Wednesday, October 21, 2009

THE NEW PHONEBOOK IS HERE!


Cognitive neuroscience's equivalent, that is... Gazzaniga's The Cognitive Neurosciences IV arrived in my mailbox a couple of weeks ago. I own Vol. I & II, never bothered to get III and now have IV because I've got a chapter in it for the first time. I guess that means I'm officially a cognitive neuroscientist.

My chapter notwithstanding, the volume is pretty impressive and contains a lot of useful papers. It is again divided into the usual sections, Development and Evolution, Plasticity, Attention, Sensation and Perception (with a whopping three auditory chapters, including one by new UCI Cog Sci faculty member, Virginia Richards), Motor Systems, Memory, Language (the section I'm least likely to read), Emotional and Social Brain, Higher Cognitive Functions (i.e., everything else, including two chapters on neuroeconomics), and Consciousness (i.e., stuff we REALLY don't understand).
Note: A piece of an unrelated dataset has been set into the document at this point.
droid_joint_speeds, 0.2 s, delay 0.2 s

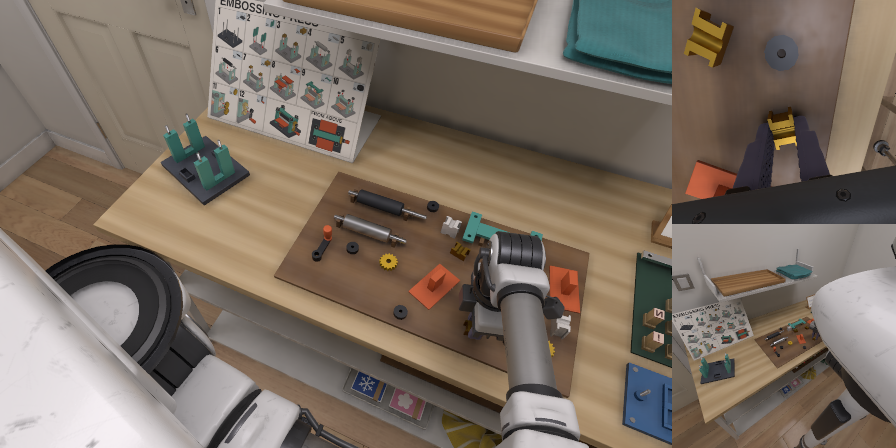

An 11th section is titled "Perspectives" and features, well, perspectives by senior investigators. I'm looking forward to reading Sheila Blumstein's chapter in this section.

The only chapter I've already read is Tim Griffiths and Co.'s piece on auditory objects. There is some useful information there, including what appears to be a new study on auditory sequence processing using fractal pitch stimuli (sounds cool anyway). Way too much discussion on dynamic causal modeling though which includes two large figures and three tables -- TMI Tim :-)

There are a number of papers that I will eventually read. Some on the top of my list include motor-related papers by Reza Shadmehr John Krakauer (Computational Neuroanatomy of Voluntary Motor Control) and by Grant Mulliken and Richard Andersen (Forward Models and State Estimation in Posterior Parietal Cortex). There's sure to be some information there that is relevant to speech.

The volume is definitely worth a look.